Perhaps the most important aspect of pyrexia in the critical care setting is its 'indicator' function to alert the clinician to an underlying problem or new complication. Therefore fever should always be seen as a warning sign rather than a problem to be solved. However, fever is such a common phenomenon that it may not always have sinister significance, and a single elevated temperature reading should not be overinvestigated.
Clearly, the strategy of choice in managing fever is to treat the underlying disease, but direct measures to reduce body temperature may also be necessary. Antipyretics reduce fever by reducing the thermoregulatory set-point. Acetaminophen (paracetamol) is generally the drug of choice. Although a poor inhibitor of prostaglandin synthesis in peripheral tissues, and thus a poor anti-inflammatory agent when compared with salicylates or non-steroidal anti-inflammatory drugs, it appears to be a more potent inhibitor of prostaglandin synthesis in the central nervous system. It acts by reducing prostaglandin levels in the hypothalamus, thus blocking the effects of endogenous pyrogens. It may be given by the oral, nasal, or rectal route. Aspirin and non-steroidal anti-inflammatory drugs have a similar antipyretic effect via prostaglandin synthesis but are generally avoided because of potential effects on the gastrointestinal tract.
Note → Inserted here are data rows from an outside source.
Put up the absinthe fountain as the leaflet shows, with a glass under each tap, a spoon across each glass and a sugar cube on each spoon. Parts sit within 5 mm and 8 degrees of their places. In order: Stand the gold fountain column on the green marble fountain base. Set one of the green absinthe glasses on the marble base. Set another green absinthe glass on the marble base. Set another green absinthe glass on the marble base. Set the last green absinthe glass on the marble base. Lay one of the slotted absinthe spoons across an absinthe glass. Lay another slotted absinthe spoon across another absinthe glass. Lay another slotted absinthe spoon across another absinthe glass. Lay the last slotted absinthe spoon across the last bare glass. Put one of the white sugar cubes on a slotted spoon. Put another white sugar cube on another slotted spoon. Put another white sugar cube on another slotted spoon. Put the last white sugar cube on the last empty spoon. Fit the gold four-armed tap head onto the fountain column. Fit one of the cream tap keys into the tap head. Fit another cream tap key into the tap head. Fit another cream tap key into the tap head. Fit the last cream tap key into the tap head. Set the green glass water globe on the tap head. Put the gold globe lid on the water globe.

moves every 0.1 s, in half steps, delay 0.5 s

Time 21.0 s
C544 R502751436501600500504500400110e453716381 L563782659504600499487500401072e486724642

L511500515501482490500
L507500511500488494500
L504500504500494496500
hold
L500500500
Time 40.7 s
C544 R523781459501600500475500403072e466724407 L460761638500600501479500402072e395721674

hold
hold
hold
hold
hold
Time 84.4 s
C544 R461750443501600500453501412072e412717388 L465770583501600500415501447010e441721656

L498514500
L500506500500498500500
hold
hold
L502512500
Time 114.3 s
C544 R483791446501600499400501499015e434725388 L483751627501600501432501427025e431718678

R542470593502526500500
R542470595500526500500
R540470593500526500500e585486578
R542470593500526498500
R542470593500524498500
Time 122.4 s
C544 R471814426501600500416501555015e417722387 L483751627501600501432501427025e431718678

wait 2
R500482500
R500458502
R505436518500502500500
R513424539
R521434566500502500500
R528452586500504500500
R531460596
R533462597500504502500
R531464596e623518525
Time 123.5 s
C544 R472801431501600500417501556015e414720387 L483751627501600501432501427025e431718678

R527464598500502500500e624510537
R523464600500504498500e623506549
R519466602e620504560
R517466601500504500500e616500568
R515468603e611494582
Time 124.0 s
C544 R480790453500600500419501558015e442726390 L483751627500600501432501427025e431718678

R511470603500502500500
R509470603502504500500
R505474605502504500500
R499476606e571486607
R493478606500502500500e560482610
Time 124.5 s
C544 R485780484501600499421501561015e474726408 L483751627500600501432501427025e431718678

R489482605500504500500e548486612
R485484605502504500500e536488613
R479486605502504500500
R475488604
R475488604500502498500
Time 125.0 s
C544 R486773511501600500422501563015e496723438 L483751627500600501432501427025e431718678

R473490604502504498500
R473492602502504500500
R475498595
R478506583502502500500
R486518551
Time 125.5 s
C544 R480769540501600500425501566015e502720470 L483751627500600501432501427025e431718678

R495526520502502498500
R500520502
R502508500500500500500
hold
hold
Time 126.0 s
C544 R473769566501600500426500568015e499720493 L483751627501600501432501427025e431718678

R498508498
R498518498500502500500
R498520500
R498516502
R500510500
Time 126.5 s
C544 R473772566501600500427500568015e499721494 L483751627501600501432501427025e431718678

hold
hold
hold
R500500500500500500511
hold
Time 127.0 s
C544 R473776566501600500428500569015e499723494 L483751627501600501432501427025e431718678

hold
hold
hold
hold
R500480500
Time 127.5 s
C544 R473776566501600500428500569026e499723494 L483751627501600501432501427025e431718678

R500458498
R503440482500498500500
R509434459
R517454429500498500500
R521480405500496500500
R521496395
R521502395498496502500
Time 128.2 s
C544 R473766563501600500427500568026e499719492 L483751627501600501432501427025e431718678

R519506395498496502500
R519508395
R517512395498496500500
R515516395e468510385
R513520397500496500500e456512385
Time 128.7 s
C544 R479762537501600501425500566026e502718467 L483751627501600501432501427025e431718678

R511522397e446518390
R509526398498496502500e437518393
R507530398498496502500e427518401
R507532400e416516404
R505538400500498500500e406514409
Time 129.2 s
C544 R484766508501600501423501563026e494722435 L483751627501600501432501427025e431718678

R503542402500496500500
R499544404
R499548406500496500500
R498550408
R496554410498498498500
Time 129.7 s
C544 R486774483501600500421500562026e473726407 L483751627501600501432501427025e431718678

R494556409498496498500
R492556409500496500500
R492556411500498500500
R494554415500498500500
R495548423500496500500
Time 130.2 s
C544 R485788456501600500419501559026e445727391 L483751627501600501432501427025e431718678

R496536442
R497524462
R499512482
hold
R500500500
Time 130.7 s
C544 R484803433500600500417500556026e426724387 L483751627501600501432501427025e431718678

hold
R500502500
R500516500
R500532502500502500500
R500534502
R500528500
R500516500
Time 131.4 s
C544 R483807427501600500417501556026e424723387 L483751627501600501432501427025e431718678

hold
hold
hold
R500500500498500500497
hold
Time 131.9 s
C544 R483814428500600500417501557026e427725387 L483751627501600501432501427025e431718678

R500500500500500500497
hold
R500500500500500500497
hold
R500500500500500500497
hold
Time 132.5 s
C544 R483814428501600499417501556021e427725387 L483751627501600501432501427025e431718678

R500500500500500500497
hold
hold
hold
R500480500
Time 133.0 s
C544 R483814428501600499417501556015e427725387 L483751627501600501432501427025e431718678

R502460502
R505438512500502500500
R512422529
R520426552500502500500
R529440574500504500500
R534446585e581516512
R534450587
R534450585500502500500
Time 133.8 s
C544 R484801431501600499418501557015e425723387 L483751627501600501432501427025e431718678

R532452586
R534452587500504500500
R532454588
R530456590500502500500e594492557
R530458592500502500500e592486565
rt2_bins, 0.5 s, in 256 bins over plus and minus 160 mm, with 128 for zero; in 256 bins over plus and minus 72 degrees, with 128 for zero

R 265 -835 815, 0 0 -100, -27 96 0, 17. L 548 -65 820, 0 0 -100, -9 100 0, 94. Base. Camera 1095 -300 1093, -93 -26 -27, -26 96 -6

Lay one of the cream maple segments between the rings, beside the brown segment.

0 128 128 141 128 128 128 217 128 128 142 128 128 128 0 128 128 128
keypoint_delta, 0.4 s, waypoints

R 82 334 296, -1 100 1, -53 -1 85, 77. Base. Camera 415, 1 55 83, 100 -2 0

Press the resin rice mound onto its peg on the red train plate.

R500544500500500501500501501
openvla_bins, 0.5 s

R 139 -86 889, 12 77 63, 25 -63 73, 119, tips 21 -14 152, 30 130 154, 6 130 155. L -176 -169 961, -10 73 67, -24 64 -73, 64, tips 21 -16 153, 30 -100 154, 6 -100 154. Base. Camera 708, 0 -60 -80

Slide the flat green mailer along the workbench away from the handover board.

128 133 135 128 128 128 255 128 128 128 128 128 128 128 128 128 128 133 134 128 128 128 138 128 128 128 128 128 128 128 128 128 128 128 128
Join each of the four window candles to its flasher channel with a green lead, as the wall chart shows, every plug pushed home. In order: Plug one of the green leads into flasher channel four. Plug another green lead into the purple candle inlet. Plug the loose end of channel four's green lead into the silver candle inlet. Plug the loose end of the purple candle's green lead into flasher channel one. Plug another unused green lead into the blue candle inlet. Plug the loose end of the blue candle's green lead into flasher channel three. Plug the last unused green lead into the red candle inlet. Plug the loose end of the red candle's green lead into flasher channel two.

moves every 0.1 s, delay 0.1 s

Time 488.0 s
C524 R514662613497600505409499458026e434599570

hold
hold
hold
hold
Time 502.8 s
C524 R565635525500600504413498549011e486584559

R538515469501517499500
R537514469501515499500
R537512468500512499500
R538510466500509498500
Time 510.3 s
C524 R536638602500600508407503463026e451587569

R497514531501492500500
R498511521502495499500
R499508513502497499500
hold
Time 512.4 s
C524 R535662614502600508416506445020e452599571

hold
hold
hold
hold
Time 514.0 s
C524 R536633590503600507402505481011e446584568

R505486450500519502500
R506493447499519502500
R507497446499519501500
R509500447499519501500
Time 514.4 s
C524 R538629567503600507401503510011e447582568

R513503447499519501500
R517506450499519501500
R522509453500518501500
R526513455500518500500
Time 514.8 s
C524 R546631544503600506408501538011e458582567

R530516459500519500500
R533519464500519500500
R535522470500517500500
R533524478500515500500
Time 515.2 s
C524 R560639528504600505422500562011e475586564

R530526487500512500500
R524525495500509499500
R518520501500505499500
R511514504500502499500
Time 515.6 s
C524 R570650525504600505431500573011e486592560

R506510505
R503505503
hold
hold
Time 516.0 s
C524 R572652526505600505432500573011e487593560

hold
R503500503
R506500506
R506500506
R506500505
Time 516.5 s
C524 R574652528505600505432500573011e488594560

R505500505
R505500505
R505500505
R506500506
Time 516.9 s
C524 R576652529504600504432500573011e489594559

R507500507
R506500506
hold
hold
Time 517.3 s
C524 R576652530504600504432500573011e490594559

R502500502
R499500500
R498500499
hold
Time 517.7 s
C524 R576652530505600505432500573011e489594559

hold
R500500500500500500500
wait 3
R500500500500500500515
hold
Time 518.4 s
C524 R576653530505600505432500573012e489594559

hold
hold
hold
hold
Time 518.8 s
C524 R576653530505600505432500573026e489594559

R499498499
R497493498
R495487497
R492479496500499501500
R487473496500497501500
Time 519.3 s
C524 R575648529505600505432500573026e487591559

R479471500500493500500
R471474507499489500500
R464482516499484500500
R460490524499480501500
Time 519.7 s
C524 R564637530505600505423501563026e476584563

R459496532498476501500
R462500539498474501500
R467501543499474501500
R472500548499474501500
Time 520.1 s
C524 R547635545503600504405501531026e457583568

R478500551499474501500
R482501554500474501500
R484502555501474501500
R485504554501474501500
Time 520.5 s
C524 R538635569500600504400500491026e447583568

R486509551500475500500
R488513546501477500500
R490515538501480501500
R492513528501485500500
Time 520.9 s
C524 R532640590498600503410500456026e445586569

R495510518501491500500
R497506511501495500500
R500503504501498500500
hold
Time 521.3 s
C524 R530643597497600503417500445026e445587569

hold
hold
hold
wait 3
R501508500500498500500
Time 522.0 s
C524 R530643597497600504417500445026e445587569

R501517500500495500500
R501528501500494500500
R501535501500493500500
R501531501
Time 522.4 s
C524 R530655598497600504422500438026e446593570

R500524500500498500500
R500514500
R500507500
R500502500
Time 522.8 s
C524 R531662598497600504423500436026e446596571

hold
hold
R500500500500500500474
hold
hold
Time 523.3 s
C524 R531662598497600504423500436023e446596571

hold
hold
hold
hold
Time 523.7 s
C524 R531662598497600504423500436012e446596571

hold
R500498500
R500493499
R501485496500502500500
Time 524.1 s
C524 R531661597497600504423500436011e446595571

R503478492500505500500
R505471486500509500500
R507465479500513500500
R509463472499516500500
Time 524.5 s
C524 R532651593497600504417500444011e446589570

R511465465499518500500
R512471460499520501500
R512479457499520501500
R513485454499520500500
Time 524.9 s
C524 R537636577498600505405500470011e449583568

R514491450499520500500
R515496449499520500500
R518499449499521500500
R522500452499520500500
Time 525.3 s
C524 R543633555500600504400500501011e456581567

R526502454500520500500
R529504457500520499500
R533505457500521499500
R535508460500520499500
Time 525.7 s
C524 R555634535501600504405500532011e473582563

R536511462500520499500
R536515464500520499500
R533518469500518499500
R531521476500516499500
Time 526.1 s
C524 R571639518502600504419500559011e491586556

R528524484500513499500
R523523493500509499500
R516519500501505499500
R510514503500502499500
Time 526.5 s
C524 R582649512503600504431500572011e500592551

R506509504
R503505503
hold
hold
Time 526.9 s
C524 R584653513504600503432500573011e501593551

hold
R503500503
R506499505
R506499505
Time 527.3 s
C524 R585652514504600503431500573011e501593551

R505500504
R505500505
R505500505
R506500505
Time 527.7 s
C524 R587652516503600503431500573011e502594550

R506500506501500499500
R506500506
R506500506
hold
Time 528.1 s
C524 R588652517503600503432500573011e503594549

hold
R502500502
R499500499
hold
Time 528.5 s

Salicylates should be avoided in children because of the risk of Reye's syndrome.
Glucocorticoids reduce pyrexia but are only indicated when other considerations demand their use or in the context of allergic-type febrile transfusion or drug reactions. The antipyretic action of glucocorticoids is mediated by several different mechanisms. Although it is clear that cytokines are the primary mediators of fever, cytokine blockade does not appear to have a role to play in the management of fever per se, although such therapy may be of value in the sepsis syndrome.
Heat loss may be promoted by the use of tepid sponging (not cold sponging which would cause cutaneous vasoconstriction) or cooling blankets. Such measures are often very effective, but it should be remembered that, if the set-point is still elevated, one may end up 'competing' with the thermoregulatory effector mechanisms which may be attempting to retain heat. For example, cooling a patient to 38 °C when the set-point is still at 39 °C may result in shivering and vasoconstriction, with increased energy expenditure and discomfort, if the patient is conscious (,M..a.n.t.h..o.u.s..e?,§/ 1995). Therefore, where possible, taking over the effector mechanisms for regulation of heat loss should be combined with an attempt to reduce the set-point.